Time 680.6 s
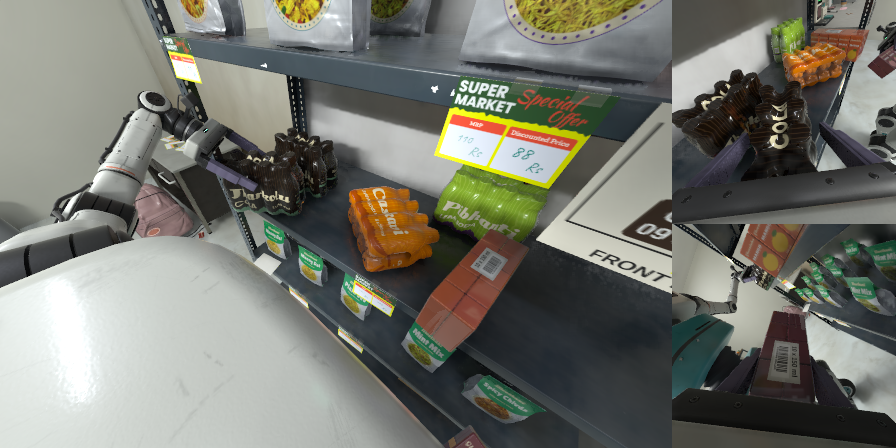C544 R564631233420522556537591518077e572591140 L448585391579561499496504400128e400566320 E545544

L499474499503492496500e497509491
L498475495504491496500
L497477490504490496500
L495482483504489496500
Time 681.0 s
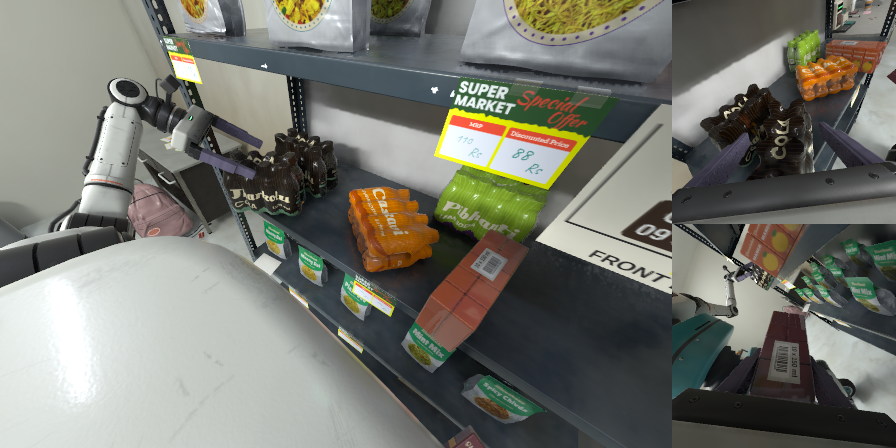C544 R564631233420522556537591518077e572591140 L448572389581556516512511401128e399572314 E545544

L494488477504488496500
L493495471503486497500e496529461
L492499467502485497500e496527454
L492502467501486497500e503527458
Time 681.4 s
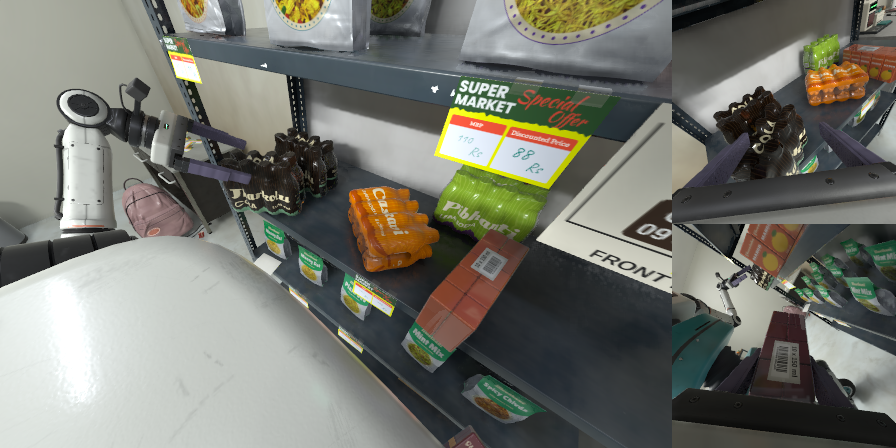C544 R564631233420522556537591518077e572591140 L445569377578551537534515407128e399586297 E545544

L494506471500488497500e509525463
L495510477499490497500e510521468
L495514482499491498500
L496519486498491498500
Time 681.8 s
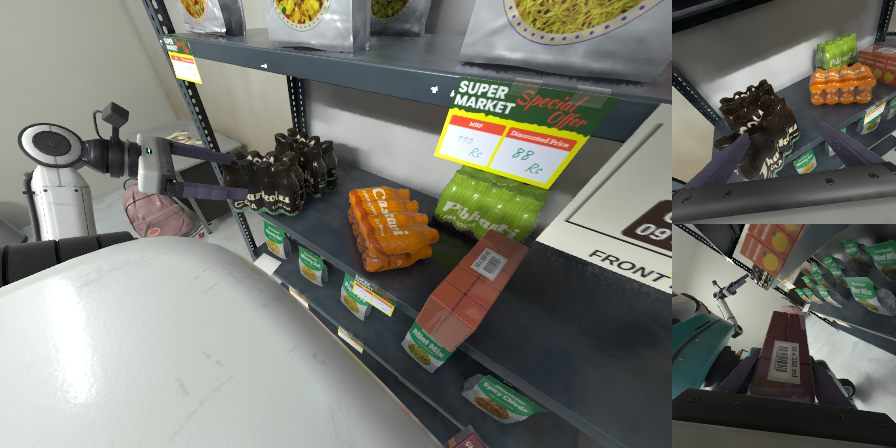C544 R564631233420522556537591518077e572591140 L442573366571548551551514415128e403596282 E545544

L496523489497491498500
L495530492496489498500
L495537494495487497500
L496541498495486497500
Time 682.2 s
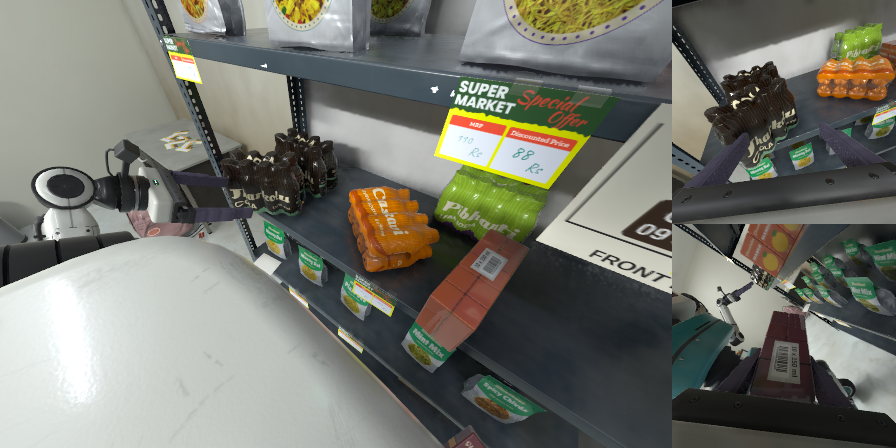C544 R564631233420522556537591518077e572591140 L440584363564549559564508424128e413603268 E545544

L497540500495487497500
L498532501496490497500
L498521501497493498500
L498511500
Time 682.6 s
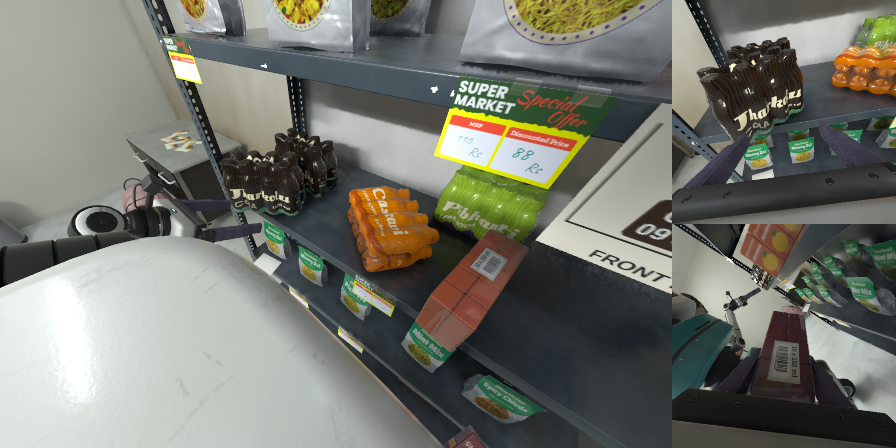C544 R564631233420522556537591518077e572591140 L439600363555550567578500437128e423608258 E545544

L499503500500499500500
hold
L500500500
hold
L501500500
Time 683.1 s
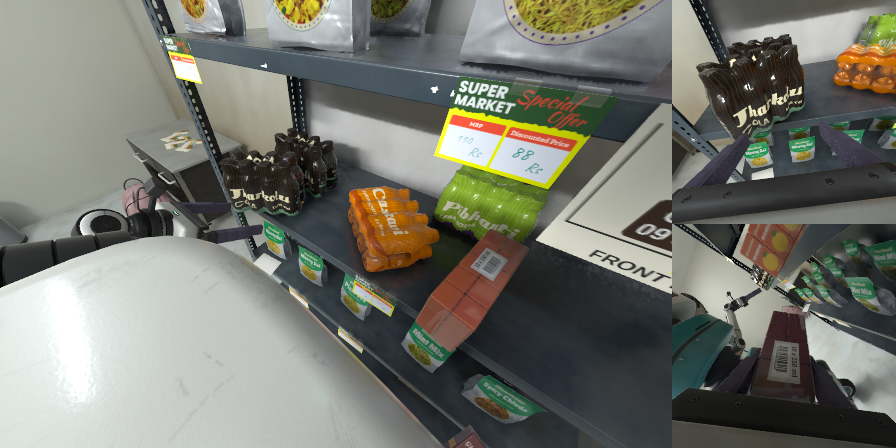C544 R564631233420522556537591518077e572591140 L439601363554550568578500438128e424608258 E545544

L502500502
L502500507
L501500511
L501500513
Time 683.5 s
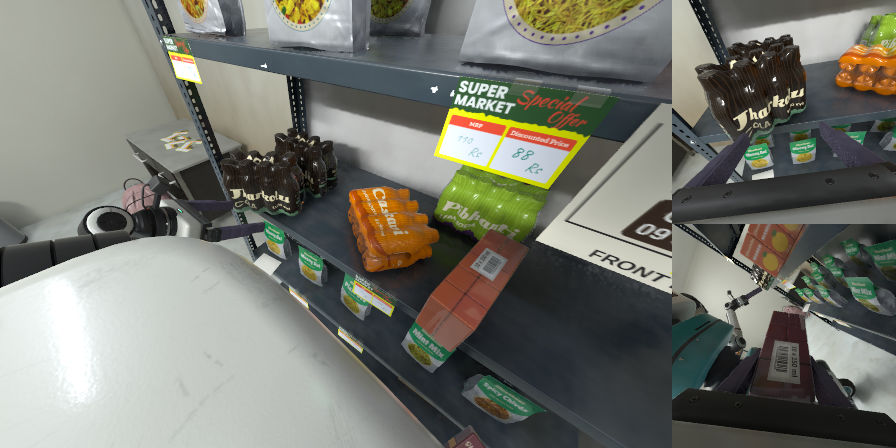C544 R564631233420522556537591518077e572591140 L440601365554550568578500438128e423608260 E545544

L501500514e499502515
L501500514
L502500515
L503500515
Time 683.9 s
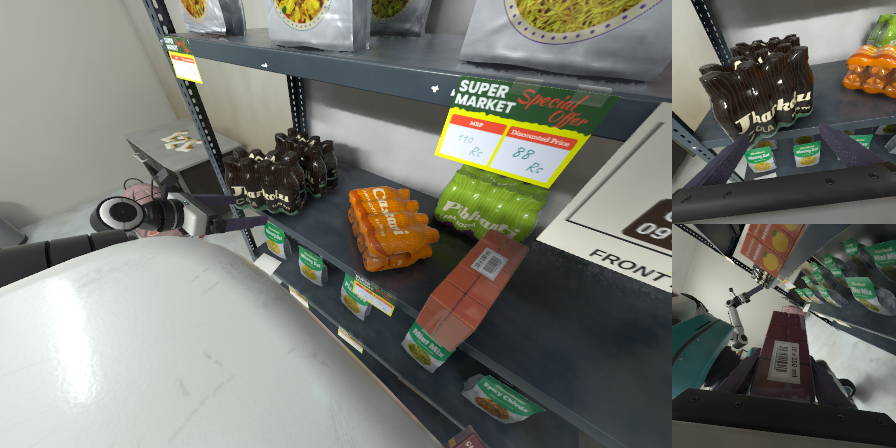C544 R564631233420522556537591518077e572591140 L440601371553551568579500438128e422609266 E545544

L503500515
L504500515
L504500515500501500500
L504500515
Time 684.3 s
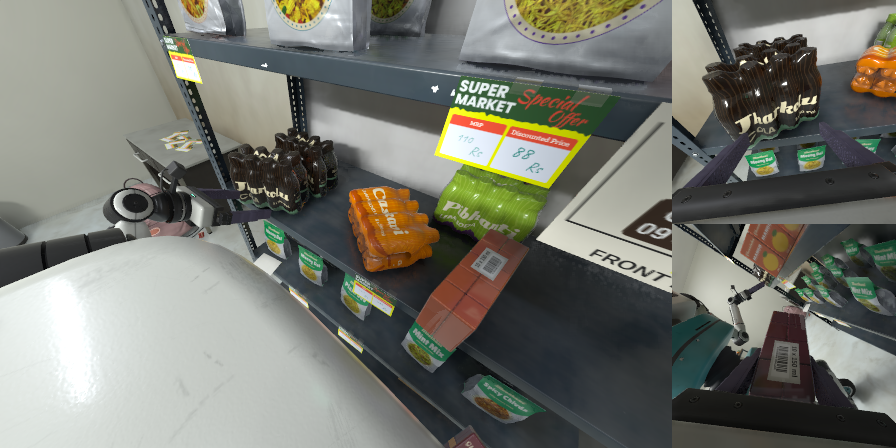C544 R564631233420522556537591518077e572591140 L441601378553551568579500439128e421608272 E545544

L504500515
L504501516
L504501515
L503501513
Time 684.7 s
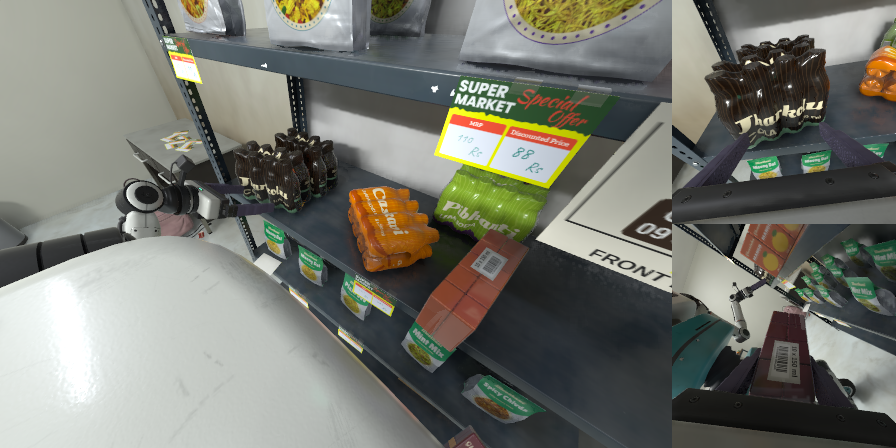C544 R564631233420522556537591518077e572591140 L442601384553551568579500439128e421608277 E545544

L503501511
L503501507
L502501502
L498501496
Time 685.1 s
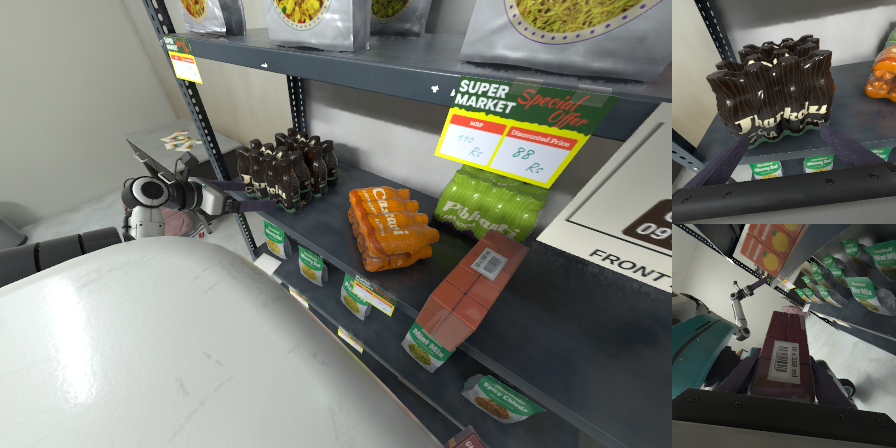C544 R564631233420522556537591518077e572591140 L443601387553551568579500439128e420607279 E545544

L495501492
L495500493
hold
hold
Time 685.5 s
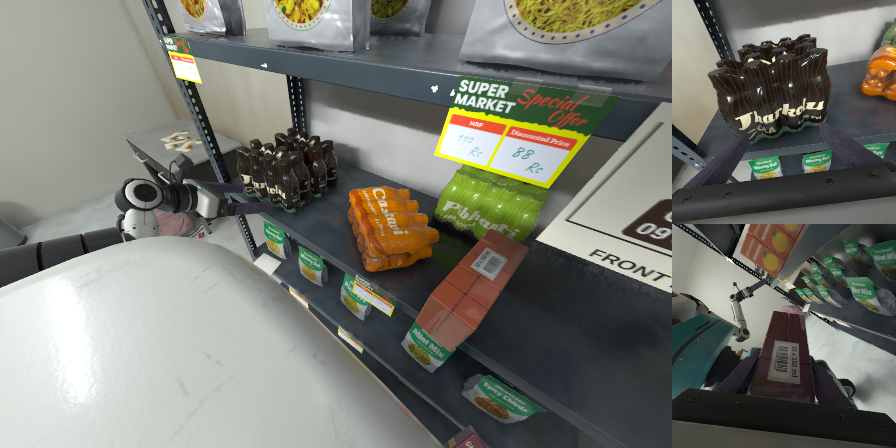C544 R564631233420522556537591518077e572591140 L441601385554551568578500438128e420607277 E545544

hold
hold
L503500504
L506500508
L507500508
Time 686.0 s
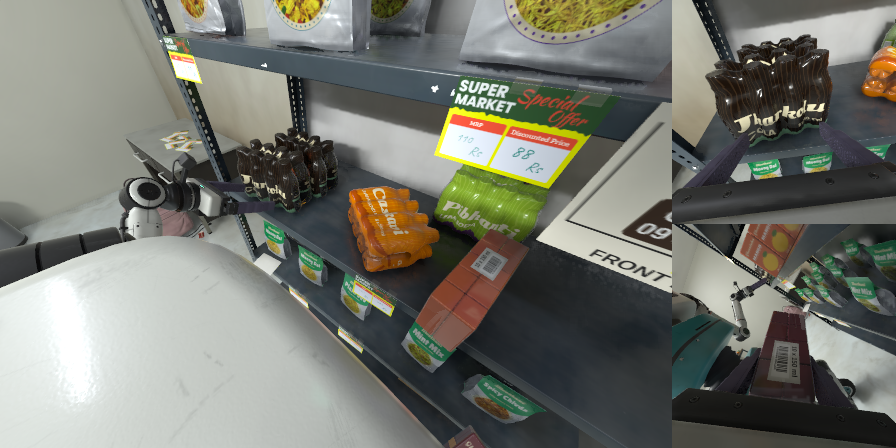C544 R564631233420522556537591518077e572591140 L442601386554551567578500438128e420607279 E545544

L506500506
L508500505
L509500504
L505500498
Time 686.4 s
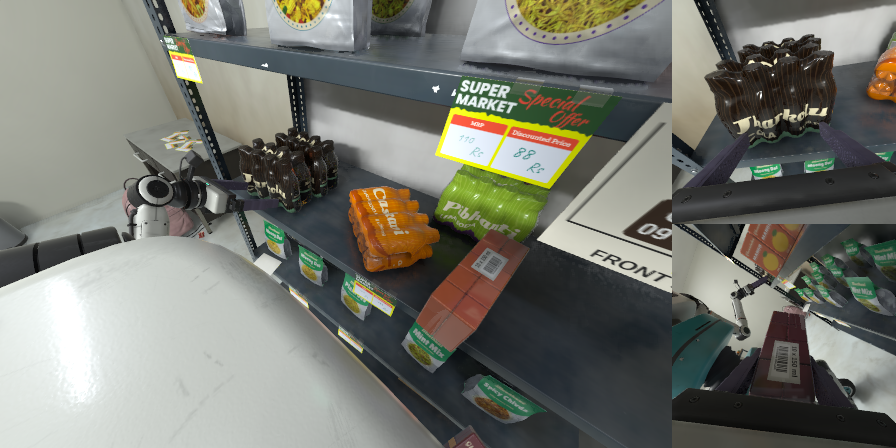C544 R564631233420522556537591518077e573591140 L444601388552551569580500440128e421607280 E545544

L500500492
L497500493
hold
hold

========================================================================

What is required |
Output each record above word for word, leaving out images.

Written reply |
Time 680.6 s
C544 R564631233420522556537591518077e572591140 L448585391579561499496504400128e400566320 E545544

L499474499503492496500e497509491
L498475495504491496500
L497477490504490496500
L495482483504489496500
Time 681.0 s
C544 R564631233420522556537591518077e572591140 L448572389581556516512511401128e399572314 E545544

L494488477504488496500
L493495471503486497500e496529461
L492499467502485497500e496527454
L492502467501486497500e503527458
Time 681.4 s
C544 R564631233420522556537591518077e572591140 L445569377578551537534515407128e399586297 E545544

L494506471500488497500e509525463
L495510477499490497500e510521468
L495514482499491498500
L496519486498491498500
Time 681.8 s
C544 R564631233420522556537591518077e572591140 L442573366571548551551514415128e403596282 E545544

L496523489497491498500
L495530492496489498500
L495537494495487497500
L496541498495486497500
Time 682.2 s
C544 R564631233420522556537591518077e572591140 L440584363564549559564508424128e413603268 E545544

L497540500495487497500
L498532501496490497500
L498521501497493498500
L498511500
Time 682.6 s
C544 R564631233420522556537591518077e572591140 L439600363555550567578500437128e423608258 E545544

L499503500500499500500
hold
L500500500
hold
L501500500
Time 683.1 s
C544 R564631233420522556537591518077e572591140 L439601363554550568578500438128e424608258 E545544

L502500502
L502500507
L501500511
L501500513
Time 683.5 s
C544 R564631233420522556537591518077e572591140 L440601365554550568578500438128e423608260 E545544

L501500514e499502515
L501500514
L502500515
L503500515
Time 683.9 s
C544 R564631233420522556537591518077e572591140 L440601371553551568579500438128e422609266 E545544

L503500515
L504500515
L504500515500501500500
L504500515
Time 684.3 s
C544 R564631233420522556537591518077e572591140 L441601378553551568579500439128e421608272 E545544

L504500515
L504501516
L504501515
L503501513
Time 684.7 s
C544 R564631233420522556537591518077e572591140 L442601384553551568579500439128e421608277 E545544

L503501511
L503501507
L502501502
L498501496
Time 685.1 s
C544 R564631233420522556537591518077e572591140 L443601387553551568579500439128e420607279 E545544

L495501492
L495500493
hold
hold
Time 685.5 s
C544 R564631233420522556537591518077e572591140 L441601385554551568578500438128e420607277 E545544

hold
hold
L503500504
L506500508
L507500508
Time 686.0 s
C544 R564631233420522556537591518077e572591140 L442601386554551567578500438128e420607279 E545544

L506500506
L508500505
L509500504
L505500498
Time 686.4 s
C544 R564631233420522556537591518077e573591140 L444601388552551569580500440128e421607280 E545544

L500500492
L497500493
hold
hold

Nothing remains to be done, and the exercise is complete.